Fix $m\in \{0,1\}^k$ and fix $E(m)$ also. For E is randomly chosen, $E(m')$ is still random when $m'\neq m $. Let $y$ be the value that the receiver acquires. In order for $D(y)\neq m$ at least one of the following two events must occur:
\begin{itemize}
\item There exists some $m'\neq m$ such that $E(m')\in B(y,r)$.
\item $y\notin B(E(m),r)$
\end{itemize}
If neither of above events happen, then m is the unique message such that E(m) is within a distance of r from $y$ and so $D(y)=m$.
We prove that the events above happen with low probability. For the first event to happen, the error $\eta = y-E(m)$ has more than $n(p+\epsilon)$ of 1 bits. By Chernoff bounds we will have
$$Pr[y\notin B(E(m),r)]\leq 2^{-(\epsilon^2 /2 )n}.$$
For the second event happen to happen, fix y and an $m'\neq m$ and consider the event that $E(m')\in B(y,r)$. For $E(m')$ is random, the probability of this event is exactly $Vol(B(y,r)) / 2^n$. Using
$$Vol(B(y,p'n)) \approx 2^{H(p')n},$$
we have
$$Pr[E(m')\in B(y,r)]\approx 2^{H(p')n-n}.$$
Using union bound, we get
$Pr[\exists m'\in \{ 0,1\}^k ~s.t.~E(m')\in B(y,r)]\leq 2^{k+H(p')n-n}$
For $R=k/n<1-H(p')$, $2^{k+H(p')n-n}=exp(-n)$. Therefore the probability that second event happens is also bounded by $exp(-n)$.

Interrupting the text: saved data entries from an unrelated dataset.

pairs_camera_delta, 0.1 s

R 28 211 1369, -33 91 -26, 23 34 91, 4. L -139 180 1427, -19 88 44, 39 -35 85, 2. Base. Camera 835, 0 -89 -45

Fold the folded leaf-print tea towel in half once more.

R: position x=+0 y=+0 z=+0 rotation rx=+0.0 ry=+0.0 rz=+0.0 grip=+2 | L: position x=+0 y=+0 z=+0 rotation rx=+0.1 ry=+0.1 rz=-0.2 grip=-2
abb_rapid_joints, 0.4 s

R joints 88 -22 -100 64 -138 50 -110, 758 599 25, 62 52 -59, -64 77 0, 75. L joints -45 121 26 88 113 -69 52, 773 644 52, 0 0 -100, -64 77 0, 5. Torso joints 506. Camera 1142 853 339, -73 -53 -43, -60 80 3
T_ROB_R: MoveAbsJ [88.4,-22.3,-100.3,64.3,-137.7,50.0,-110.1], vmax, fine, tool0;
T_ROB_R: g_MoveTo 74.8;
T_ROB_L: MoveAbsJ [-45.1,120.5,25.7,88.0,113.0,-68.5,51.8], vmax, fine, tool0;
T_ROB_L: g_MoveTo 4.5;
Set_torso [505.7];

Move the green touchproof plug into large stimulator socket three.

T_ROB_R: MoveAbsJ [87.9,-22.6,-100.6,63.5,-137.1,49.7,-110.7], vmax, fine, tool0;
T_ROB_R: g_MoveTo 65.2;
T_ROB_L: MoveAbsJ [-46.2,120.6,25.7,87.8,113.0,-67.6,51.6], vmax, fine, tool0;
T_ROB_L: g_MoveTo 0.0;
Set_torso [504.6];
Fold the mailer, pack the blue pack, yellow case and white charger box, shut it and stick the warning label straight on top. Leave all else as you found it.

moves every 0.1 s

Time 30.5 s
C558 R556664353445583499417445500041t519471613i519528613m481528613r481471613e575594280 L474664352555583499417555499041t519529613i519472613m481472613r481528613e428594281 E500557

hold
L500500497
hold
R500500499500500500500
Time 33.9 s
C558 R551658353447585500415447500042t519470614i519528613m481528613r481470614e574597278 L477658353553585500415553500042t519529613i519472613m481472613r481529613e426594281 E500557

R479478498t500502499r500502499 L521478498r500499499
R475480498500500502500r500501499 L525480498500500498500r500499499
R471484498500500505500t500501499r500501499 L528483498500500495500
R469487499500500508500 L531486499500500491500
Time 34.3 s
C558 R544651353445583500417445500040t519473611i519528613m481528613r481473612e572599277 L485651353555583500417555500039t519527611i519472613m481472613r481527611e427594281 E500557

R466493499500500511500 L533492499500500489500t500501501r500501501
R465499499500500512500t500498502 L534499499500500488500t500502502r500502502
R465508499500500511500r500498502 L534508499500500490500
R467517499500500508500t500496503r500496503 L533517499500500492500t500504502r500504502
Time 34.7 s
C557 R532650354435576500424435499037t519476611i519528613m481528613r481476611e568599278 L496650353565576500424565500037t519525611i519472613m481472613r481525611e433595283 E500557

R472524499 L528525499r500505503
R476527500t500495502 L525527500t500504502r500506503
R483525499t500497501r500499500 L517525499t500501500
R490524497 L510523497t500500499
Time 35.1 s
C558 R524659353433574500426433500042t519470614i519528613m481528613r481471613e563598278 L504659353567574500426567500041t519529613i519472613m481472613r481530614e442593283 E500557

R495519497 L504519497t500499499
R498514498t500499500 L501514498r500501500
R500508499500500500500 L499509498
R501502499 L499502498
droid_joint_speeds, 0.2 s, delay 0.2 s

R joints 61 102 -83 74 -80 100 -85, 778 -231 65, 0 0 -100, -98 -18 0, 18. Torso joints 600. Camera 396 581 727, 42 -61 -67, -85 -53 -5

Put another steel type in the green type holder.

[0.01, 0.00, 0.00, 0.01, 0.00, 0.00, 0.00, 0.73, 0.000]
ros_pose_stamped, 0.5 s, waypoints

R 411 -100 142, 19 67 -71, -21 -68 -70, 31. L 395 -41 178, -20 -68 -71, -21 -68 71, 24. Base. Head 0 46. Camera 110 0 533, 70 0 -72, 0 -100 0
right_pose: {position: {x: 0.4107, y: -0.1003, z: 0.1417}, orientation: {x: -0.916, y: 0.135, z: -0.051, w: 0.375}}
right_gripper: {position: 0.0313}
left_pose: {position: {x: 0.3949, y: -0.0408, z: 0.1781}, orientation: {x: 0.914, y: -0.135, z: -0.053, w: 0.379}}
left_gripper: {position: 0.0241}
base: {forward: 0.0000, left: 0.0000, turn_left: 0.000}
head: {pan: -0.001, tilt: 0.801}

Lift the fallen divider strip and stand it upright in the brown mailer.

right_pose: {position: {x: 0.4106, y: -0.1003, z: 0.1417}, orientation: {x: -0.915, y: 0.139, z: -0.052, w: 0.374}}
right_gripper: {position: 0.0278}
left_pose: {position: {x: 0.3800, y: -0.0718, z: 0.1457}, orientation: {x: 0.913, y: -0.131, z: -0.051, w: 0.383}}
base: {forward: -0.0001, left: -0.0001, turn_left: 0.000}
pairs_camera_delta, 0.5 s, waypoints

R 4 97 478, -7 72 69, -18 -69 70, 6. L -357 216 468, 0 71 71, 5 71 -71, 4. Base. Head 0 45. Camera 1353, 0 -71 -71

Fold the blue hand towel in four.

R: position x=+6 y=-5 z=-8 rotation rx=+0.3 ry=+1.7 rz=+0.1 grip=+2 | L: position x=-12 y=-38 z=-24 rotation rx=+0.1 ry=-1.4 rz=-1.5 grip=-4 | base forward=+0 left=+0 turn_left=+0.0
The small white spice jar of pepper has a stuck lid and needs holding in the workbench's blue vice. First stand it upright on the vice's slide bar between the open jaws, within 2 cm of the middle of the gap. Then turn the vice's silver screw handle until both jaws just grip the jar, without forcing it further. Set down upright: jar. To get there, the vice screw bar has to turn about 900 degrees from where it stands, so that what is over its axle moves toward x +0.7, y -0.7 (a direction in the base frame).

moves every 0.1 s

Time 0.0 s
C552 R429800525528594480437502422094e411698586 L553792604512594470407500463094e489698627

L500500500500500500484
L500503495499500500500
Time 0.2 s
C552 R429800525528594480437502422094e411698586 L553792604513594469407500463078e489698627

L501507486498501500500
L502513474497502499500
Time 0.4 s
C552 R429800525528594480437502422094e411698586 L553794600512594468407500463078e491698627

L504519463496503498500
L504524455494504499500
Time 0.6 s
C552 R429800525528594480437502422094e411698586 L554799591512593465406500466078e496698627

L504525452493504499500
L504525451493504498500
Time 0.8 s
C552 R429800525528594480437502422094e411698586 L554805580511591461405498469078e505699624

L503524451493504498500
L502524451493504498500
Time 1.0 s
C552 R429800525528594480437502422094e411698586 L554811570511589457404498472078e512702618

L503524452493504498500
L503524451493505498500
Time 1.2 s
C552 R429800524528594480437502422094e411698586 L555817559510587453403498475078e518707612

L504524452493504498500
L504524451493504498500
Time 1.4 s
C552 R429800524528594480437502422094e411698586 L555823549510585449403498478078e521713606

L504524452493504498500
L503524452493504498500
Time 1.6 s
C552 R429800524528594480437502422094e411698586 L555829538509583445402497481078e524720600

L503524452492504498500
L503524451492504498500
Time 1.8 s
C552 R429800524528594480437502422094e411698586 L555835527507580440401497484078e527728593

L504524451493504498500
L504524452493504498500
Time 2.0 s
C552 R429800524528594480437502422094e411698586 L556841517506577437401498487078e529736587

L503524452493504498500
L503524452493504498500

Hence the probability of at least one of above two events happens is bounded by $exp(-n)$ where m and E(m) is fixed. Therefore for the random E and associated D, the probability is still bounded. Using probabilistic method, we see that there exists a encoding E and associated decoding D such that the probability that any of two events happen is still bounded by $exp(-n)$.
\end{proof}
Here we give the brief sratch of the proof for second part of theorem.
Decoding function partitions universe to $2^k$ regions. By Chernoff bounds, Pr[number of 1 bits in error $<$pn] is low. Hence when E(m) was transmited from source, the corrupted value y that arrives at receiver will have spread-out distribution around E(m). It means the region that covers most of possible y value has much larger size than one of the $2^k$ region that contains E(m). It will make the decoding inaccurate.
\end{document}